8. Executive level support and understanding is not there
In order to transform how an entire organisation manages information, you need executive level support. Otherwise you won’t get the funding needed to go the whole way. Key stakeholders and people in roles like sales will not see the benefit to harnessing and accessing knowledge in the organisations. They are more focussed on external results, not streamlining internal processes.
However, you don’t want to let that derail the SharePoint project, as transforming how people work has tremendous benefits to the company.
If the CEO is aware of these benefits and wants the see them realised, then it’s a lot easier to get SharePoint over the line, and delivering tangible results.
After all, who wants to be left in the dark ages using shared drives and email and continuously losing information. So when the right people can convey a clear message to the executive team of the importance of SharePoint to the organisation, the project has a much better chance of success. Make sure you have those people in your organisation, and if you don’t have them, get some help. For some reason people really value external consultant’s opinions, even if internal staff convey the same message, so consider hiring them even for this pitch alone.
9. Leaving out Search until the last minute
Many SharePoint implementers do not consider SharePoint Search until the launch, like an afterthought.
However, Search is a very important piece in the SharePoint pie, and if it’s not configured well, will not deliver accurate results. The more help you can give SharePoint up front, the more satisfied people will be with the results. And they really do expect Google at their fingertips, after all, that is what they are used to.
Setting up managed metadata or tags so that you can filter results needs to be decided early on, otherwise at the end when you have already configured all of your lists and document libraries, it’s too late.
For example, if someone can filter the results by department, topic, region, job role, or whatever filters are most suited to your content, that will be incredibly helpful in searching SharePoint. So understand Search from the outset, take it into consideration, create a Search strategy and implement it. You will benefit from the importance of getting Search right in SharePoint.

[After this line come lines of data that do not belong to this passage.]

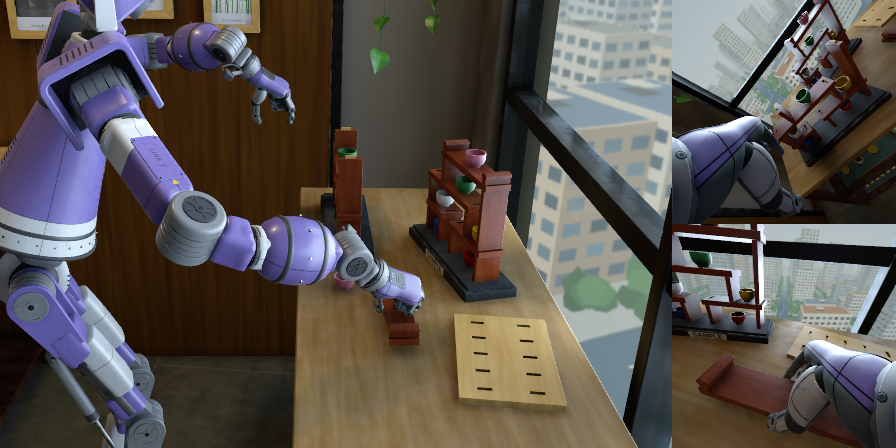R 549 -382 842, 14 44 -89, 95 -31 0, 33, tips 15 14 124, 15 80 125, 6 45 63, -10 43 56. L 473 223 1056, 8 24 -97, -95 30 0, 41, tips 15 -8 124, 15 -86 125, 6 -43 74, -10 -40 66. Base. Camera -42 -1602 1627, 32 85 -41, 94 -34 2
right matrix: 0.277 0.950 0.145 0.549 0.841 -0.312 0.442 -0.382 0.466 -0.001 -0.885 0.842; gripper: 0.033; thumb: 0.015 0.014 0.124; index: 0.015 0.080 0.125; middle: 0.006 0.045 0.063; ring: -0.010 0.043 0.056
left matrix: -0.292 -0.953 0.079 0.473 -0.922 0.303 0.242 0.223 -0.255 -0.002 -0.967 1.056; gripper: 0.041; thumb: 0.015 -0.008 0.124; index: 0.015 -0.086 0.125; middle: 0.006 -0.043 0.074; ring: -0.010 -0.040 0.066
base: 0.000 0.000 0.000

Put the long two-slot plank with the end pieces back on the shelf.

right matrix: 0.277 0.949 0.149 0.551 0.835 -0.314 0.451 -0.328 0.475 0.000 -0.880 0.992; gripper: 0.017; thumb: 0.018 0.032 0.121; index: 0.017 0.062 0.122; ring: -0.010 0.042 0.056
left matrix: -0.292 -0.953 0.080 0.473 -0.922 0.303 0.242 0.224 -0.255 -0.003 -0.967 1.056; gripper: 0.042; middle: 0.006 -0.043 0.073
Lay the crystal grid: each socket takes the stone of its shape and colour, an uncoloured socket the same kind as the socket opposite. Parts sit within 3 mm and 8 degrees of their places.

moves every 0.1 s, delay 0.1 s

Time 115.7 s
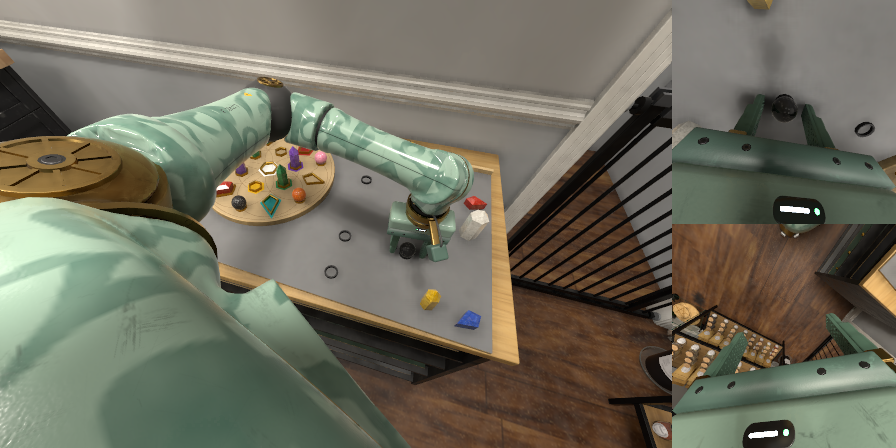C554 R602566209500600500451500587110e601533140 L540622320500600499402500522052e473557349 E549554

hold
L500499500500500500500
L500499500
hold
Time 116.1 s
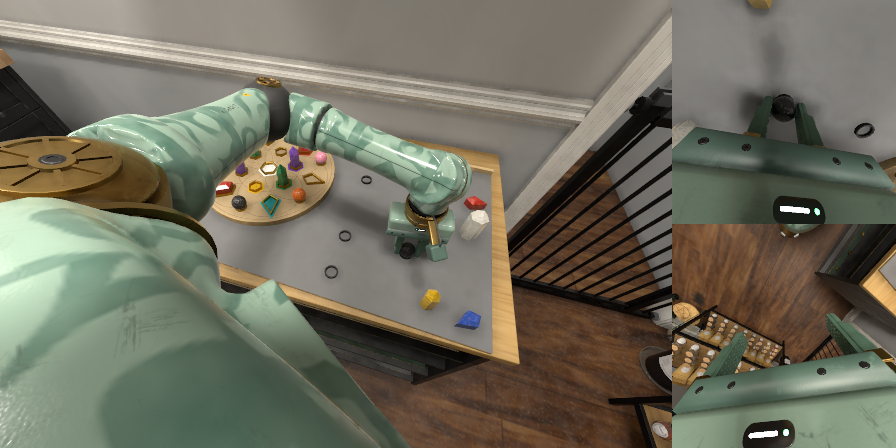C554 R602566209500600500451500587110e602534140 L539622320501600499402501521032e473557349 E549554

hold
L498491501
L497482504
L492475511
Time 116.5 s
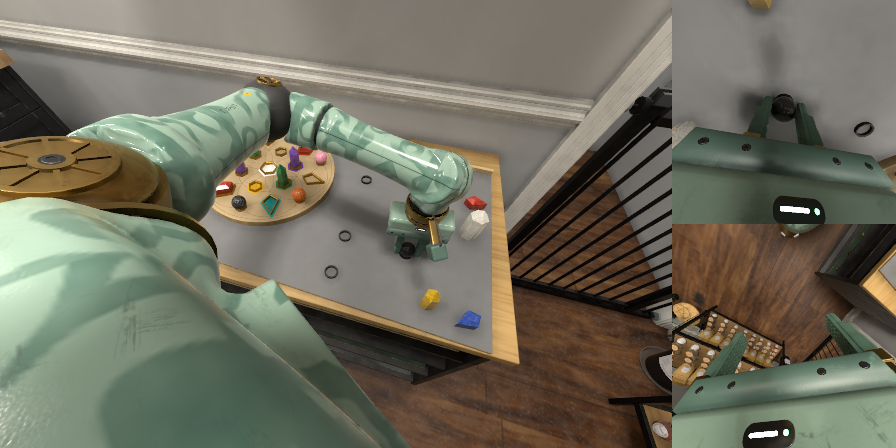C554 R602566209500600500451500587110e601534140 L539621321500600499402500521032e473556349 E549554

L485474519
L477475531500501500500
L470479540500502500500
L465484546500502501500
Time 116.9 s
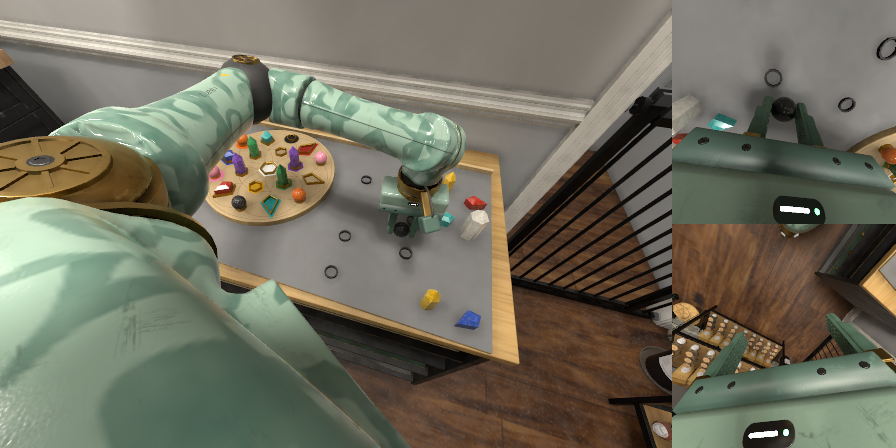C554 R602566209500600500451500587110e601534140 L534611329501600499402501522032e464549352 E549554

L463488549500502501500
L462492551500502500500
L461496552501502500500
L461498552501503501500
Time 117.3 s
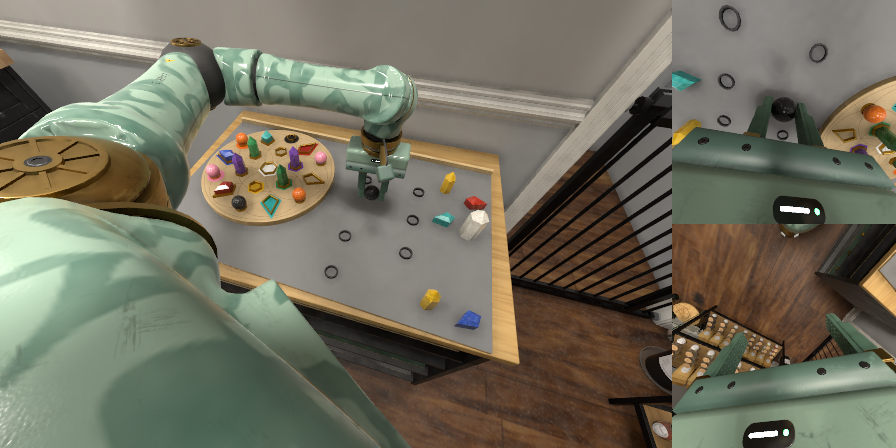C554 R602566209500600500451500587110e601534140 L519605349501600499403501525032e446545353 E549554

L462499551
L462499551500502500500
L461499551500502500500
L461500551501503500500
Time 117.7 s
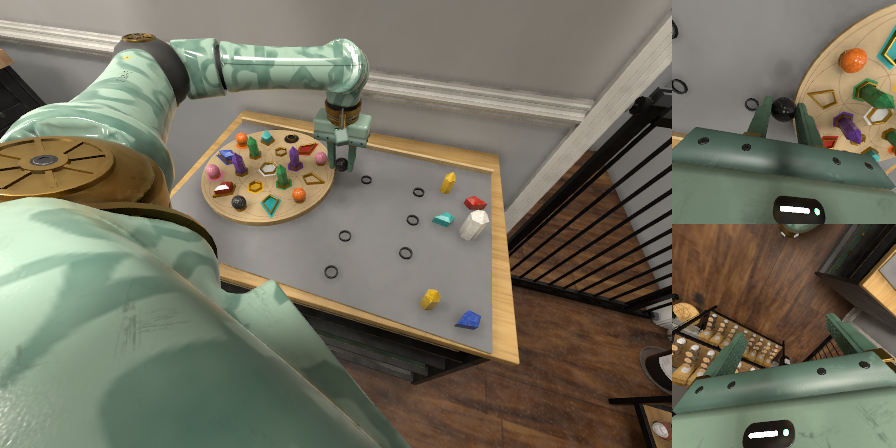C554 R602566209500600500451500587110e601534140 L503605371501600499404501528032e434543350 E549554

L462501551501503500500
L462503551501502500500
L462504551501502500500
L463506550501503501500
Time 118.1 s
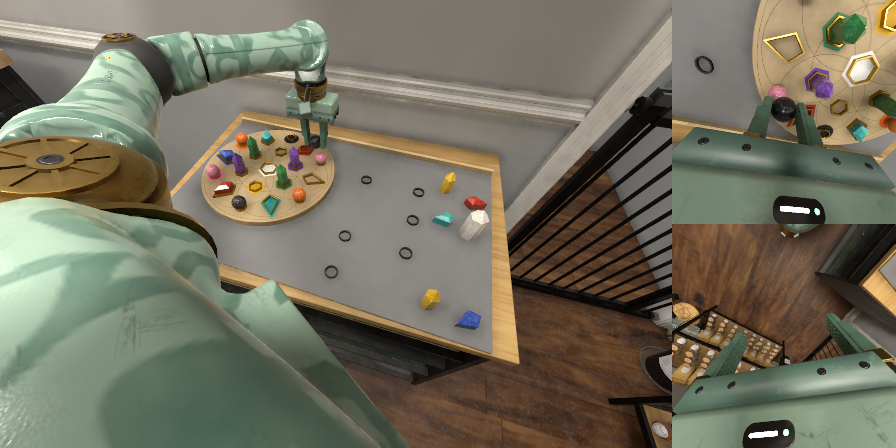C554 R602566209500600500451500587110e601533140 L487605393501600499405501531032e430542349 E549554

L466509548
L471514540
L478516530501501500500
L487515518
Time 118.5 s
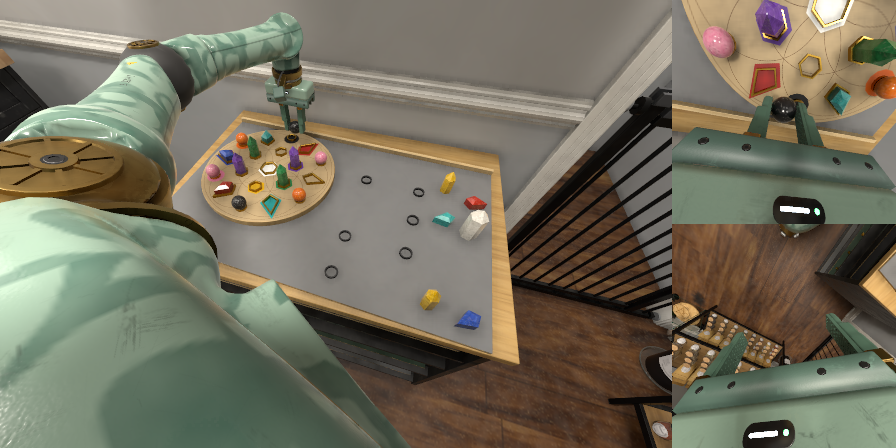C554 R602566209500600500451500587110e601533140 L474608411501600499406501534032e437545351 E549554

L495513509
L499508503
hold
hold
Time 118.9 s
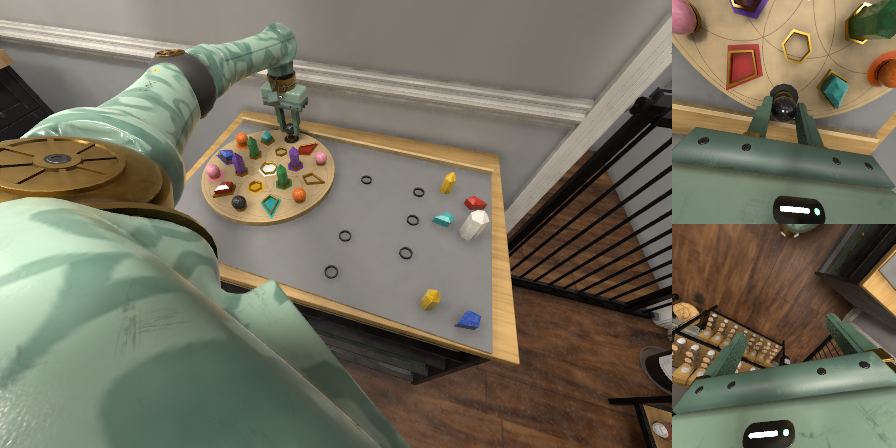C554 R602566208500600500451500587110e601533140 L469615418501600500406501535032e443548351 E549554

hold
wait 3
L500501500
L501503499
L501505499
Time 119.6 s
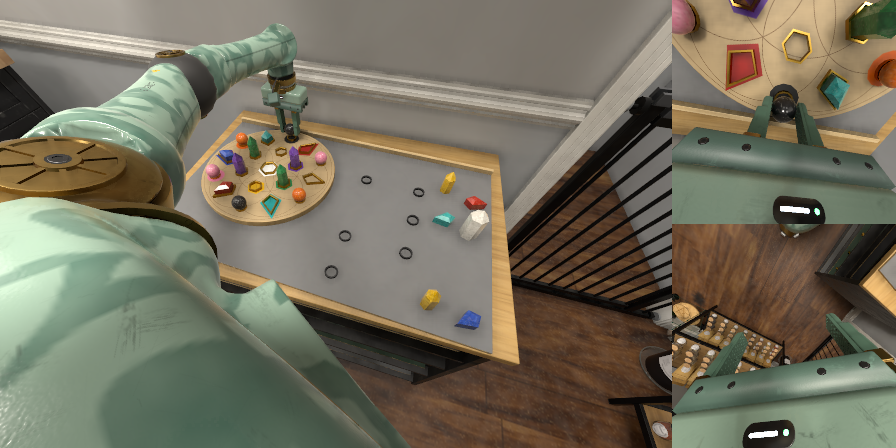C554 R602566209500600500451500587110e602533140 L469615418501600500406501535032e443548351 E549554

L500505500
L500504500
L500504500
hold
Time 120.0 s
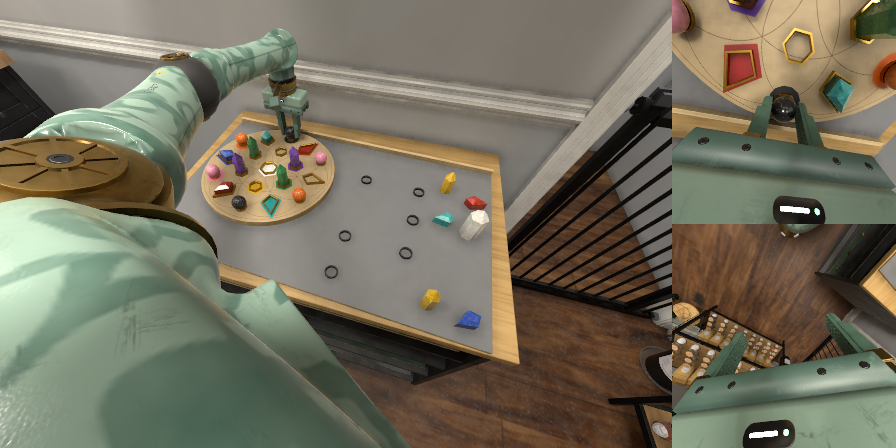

10. SharePoint sprawl and incorrectly setting up the environment
If SharePoint is not governed well, it can lead to a plethora of Team Sites and even publishing sites in an organisation. This sprawl leads to a very unstructured intranet, which soon becomes unreliable. People get lost in numerous sites and lose faith in the integrity of the intranet, and this kind of sprawl can lead to deterioration in server performance.
Very often, SharePoint environments are not configured optimally. Someone installs SharePoint, which can be done fairly easily, and away they go. I have seen a number of companies with large SharePoint environments, relied on by thousands of employees, have their environments crippled due to a poor foundation. A lack of understanding at the infrastructure level, and in configuration, can leave SharePoint farms running slowly, giving a poor user experience, a bad name for SharePoint, and even worse, can grind to a halt.
So ensure you have people who know what they are doing when initially setting up SharePoint, who can take into account the volume of data likely to be reached in a number of years, the number of users accessing the system, and many other key factors.